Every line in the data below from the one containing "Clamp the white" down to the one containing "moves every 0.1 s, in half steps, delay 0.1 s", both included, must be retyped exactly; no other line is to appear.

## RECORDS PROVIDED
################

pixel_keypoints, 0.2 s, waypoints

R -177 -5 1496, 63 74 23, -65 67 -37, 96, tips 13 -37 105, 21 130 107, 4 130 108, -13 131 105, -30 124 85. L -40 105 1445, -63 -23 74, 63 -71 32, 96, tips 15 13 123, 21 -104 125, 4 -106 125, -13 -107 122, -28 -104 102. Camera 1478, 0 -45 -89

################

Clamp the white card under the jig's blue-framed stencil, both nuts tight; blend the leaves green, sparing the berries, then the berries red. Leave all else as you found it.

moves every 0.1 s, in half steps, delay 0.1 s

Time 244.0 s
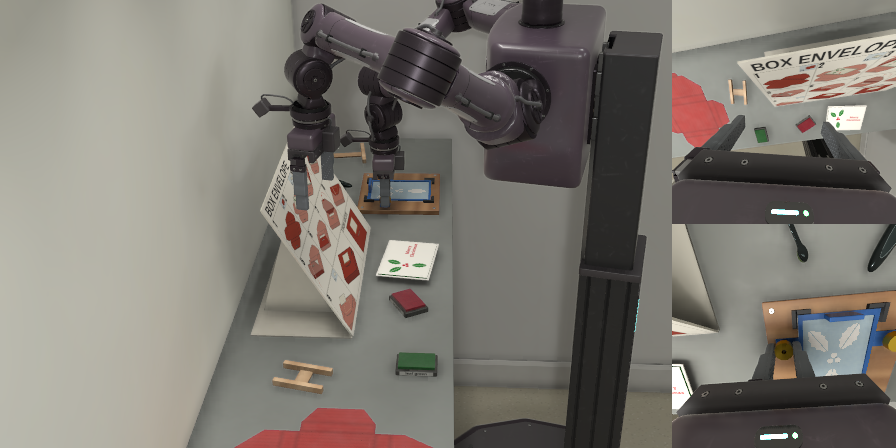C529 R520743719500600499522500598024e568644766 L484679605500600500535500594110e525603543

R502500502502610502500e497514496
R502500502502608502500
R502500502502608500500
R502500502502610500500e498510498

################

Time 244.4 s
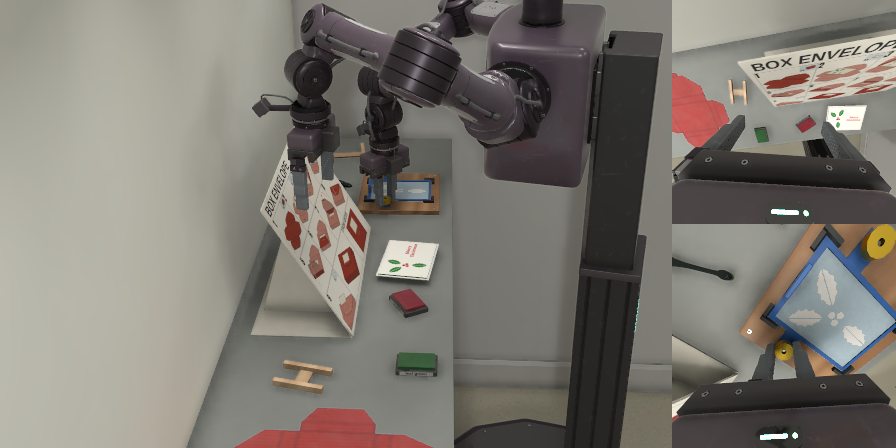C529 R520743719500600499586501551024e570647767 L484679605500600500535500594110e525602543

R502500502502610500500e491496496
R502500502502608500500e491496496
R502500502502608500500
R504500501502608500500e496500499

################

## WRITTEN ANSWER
Clamp the white card under the jig's blue-framed stencil, both nuts tight; blend the leaves green, sparing the berries, then the berries red. Leave all else as you found it.

moves every 0.1 s, in half steps, delay 0.1 s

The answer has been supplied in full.